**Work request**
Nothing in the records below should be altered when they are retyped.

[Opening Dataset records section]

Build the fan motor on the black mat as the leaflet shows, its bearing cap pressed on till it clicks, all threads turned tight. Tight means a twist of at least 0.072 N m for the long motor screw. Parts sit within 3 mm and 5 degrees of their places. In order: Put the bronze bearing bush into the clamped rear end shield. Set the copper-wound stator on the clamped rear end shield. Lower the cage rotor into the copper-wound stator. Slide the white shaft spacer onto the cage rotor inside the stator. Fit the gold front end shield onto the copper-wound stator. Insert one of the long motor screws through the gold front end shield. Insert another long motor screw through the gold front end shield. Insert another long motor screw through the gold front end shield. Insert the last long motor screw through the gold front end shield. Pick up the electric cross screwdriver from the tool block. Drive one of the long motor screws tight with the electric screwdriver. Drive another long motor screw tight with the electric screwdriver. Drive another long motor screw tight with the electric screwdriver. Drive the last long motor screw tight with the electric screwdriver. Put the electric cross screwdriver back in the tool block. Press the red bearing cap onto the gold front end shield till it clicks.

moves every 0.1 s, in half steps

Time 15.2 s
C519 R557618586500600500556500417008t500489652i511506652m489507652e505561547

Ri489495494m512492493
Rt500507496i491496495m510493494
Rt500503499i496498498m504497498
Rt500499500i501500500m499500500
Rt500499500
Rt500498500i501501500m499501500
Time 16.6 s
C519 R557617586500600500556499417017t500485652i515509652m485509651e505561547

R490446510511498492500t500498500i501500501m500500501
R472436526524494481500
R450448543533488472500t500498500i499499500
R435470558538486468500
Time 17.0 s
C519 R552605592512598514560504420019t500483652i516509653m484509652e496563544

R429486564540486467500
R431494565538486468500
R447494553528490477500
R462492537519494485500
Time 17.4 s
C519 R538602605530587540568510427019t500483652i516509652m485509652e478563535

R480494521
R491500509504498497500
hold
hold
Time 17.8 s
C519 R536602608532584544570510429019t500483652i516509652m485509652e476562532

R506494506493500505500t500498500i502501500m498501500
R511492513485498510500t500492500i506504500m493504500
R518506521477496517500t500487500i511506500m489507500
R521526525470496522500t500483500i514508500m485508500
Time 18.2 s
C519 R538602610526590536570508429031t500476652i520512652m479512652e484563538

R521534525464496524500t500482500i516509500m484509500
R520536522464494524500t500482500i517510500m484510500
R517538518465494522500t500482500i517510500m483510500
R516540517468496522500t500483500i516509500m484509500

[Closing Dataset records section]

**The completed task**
Build the fan motor on the black mat as the leaflet shows, its bearing cap pressed on till it clicks, all threads turned tight. Tight means a twist of at least 0.072 N m for the long motor screw. Parts sit within 3 mm and 5 degrees of their places. In order: Put the bronze bearing bush into the clamped rear end shield. Set the copper-wound stator on the clamped rear end shield. Lower the cage rotor into the copper-wound stator. Slide the white shaft spacer onto the cage rotor inside the stator. Fit the gold front end shield onto the copper-wound stator. Insert one of the long motor screws through the gold front end shield. Insert another long motor screw through the gold front end shield. Insert another long motor screw through the gold front end shield. Insert the last long motor screw through the gold front end shield. Pick up the electric cross screwdriver from the tool block. Drive one of the long motor screws tight with the electric screwdriver. Drive another long motor screw tight with the electric screwdriver. Drive another long motor screw tight with the electric screwdriver. Drive the last long motor screw tight with the electric screwdriver. Put the electric cross screwdriver back in the tool block. Press the red bearing cap onto the gold front end shield till it clicks.

moves every 0.1 s, in half steps

Time 15.2 s
C519 R557618586500600500556500417008t500489652i511506652m489507652e505561547

Ri489495494m512492493
Rt500507496i491496495m510493494
Rt500503499i496498498m504497498
Rt500499500i501500500m499500500
Rt500499500
Rt500498500i501501500m499501500
Time 16.6 s
C519 R557617586500600500556499417017t500485652i515509652m485509651e505561547

R490446510511498492500t500498500i501500501m500500501
R472436526524494481500
R450448543533488472500t500498500i499499500
R435470558538486468500
Time 17.0 s
C519 R552605592512598514560504420019t500483652i516509653m484509652e496563544

R429486564540486467500
R431494565538486468500
R447494553528490477500
R462492537519494485500
Time 17.4 s
C519 R538602605530587540568510427019t500483652i516509652m485509652e478563535

R480494521
R491500509504498497500
hold
hold
Time 17.8 s
C519 R536602608532584544570510429019t500483652i516509652m485509652e476562532

R506494506493500505500t500498500i502501500m498501500
R511492513485498510500t500492500i506504500m493504500
R518506521477496517500t500487500i511506500m489507500
R521526525470496522500t500483500i514508500m485508500
Time 18.2 s
C519 R538602610526590536570508429031t500476652i520512652m479512652e484563538

R521534525464496524500t500482500i516509500m484509500
R520536522464494524500t500482500i517510500m484510500
R517538518465494522500t500482500i517510500m483510500
R516540517468496522500t500483500i516509500m484509500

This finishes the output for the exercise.